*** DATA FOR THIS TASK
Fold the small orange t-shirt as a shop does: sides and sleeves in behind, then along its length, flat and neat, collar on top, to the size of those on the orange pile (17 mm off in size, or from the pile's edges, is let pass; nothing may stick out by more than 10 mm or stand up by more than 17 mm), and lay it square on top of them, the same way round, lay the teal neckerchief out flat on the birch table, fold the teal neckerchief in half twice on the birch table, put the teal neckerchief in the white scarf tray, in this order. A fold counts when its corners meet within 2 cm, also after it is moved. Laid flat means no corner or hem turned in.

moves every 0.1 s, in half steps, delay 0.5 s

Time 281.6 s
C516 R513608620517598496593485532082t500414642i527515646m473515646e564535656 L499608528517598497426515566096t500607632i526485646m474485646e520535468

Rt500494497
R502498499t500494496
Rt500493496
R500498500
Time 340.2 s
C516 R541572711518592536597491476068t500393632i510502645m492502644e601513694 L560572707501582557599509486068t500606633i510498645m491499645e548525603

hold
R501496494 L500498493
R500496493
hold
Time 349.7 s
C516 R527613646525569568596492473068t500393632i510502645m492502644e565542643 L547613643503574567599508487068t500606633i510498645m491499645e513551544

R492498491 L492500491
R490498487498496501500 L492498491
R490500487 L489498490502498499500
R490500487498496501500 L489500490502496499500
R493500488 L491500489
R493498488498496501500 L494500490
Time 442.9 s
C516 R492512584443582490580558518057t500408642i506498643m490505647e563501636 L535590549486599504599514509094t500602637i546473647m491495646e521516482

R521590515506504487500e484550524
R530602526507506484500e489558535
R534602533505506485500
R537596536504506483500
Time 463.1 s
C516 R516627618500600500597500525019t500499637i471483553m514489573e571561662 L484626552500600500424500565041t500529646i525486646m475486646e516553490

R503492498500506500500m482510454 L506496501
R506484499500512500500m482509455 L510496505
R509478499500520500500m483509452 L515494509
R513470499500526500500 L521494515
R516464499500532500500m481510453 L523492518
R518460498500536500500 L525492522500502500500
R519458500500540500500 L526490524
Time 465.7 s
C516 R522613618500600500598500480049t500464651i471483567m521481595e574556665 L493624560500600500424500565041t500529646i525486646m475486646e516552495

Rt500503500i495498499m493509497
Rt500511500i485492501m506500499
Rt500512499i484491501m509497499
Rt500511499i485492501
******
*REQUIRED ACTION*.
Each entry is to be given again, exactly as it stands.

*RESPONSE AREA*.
Fold the small orange t-shirt as a shop does: sides and sleeves in behind, then along its length, flat and neat, collar on top, to the size of those on the orange pile (17 mm off in size, or from the pile's edges, is let pass; nothing may stick out by more than 10 mm or stand up by more than 17 mm), and lay it square on top of them, the same way round, lay the teal neckerchief out flat on the birch table, fold the teal neckerchief in half twice on the birch table, put the teal neckerchief in the white scarf tray, in this order. A fold counts when its corners meet within 2 cm, also after it is moved. Laid flat means no corner or hem turned in.

moves every 0.1 s, in half steps, delay 0.5 s

Time 281.6 s
C516 R513608620517598496593485532082t500414642i527515646m473515646e564535656 L499608528517598497426515566096t500607632i526485646m474485646e520535468

Rt500494497
R502498499t500494496
Rt500493496
R500498500
Time 340.2 s
C516 R541572711518592536597491476068t500393632i510502645m492502644e601513694 L560572707501582557599509486068t500606633i510498645m491499645e548525603

hold
R501496494 L500498493
R500496493
hold
Time 349.7 s
C516 R527613646525569568596492473068t500393632i510502645m492502644e565542643 L547613643503574567599508487068t500606633i510498645m491499645e513551544

R492498491 L492500491
R490498487498496501500 L492498491
R490500487 L489498490502498499500
R490500487498496501500 L489500490502496499500
R493500488 L491500489
R493498488498496501500 L494500490
Time 442.9 s
C516 R492512584443582490580558518057t500408642i506498643m490505647e563501636 L535590549486599504599514509094t500602637i546473647m491495646e521516482

R521590515506504487500e484550524
R530602526507506484500e489558535
R534602533505506485500
R537596536504506483500
Time 463.1 s
C516 R516627618500600500597500525019t500499637i471483553m514489573e571561662 L484626552500600500424500565041t500529646i525486646m475486646e516553490

R503492498500506500500m482510454 L506496501
R506484499500512500500m482509455 L510496505
R509478499500520500500m483509452 L515494509
R513470499500526500500 L521494515
R516464499500532500500m481510453 L523492518
R518460498500536500500 L525492522500502500500
R519458500500540500500 L526490524
Time 465.7 s
C516 R522613618500600500598500480049t500464651i471483567m521481595e574556665 L493624560500600500424500565041t500529646i525486646m475486646e516552495

Rt500503500i495498499m493509497
Rt500511500i485492501m506500499
Rt500512499i484491501m509497499
Rt500511499i485492501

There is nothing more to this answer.